加えて、第1の組101Aの規制部材80Aと第2の組102Aの規制部材80Aとが、カセット50から退避する、退避部91Aとは別の退避合致部105の位相を互いに合わせているため、棒金Bの取り出しの際に、制御部31が、取り出し対象のカセット50のモータ86で回転軸82を回転させて、第1の組101Aの規制部材80Aの退避合致部105と第2の組102Aの規制部材80Aの退避合致部105の両方をカセット50の底面70a側に位置させて第1の組101Aおよび第2の組102Aの規制部材80Aをすべてカセット50から退避させた退避合致状態とすれば、モータ86で回転軸82を回転させることなく、棒金Bが自重で先端側に移動可能な状態になる。したがって、棒金Bの移動距離が短く姿勢を矯正する必要のない取り出し時に、上記退避合致状態とすることで、棒金Bが取り出される度に残りの棒金Bが自重で先端側に移動することになり、モータ86で回転軸82を回転させる必要がなくなる。なお、棒金Bの収納が完了した直後に、上記退避合致状態としても良く、この場合、新たな棒金Bを収納する際に、上記待機状態に切り替えれば良い。

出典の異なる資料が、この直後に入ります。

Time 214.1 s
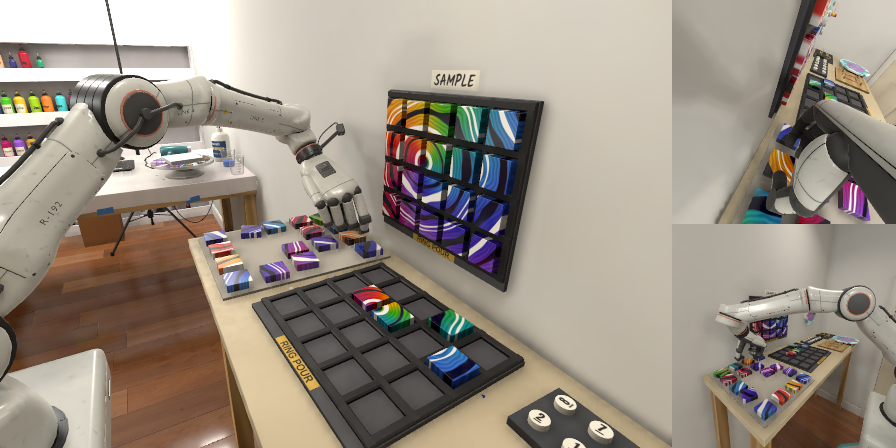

また、規制部材80Aは突出部90Aと退避部91Aと退避合致部105とが120度位相が異なる位置に形成されており、第1の組101Aの規制部材80Aと第2の組102Aの規制部材80Aとが突出部90Aの位相を互いに120度異ならせているため、モータ86で回転軸82を120度正逆交互に回転させることで、第1の組101Aの規制部材80Aと第2の組102Aの規制部材80Aとを、交互にカセット50の底面70aから突出させることができる。また、モータ86で回転軸82を上記した120度の正回転後あるいは逆回転後にそのままさらに120度回転させることで、第1の組101Aの規制部材80Aと第2の組102Aの規制部材80Aとを、ともにカセット50から退避させることができる。
なお、第1および第2実施形態で、規制部材80,80Aに設けられた凹部92は必ずしも必要ではないが、凹部92を形成した方が収納時に棒金B同士を当接させることができるため、棒金Bの収納量を多くできる。また、棒金搬送部55は縦型ベルトコンベア式ではなくエレベータ式であっても良い。さらに、規制部材80,80Aの回転軸82の軸線方向における配置間隔を棒金Bの一本分とするのではなく、二本分等の複数本分としても良い。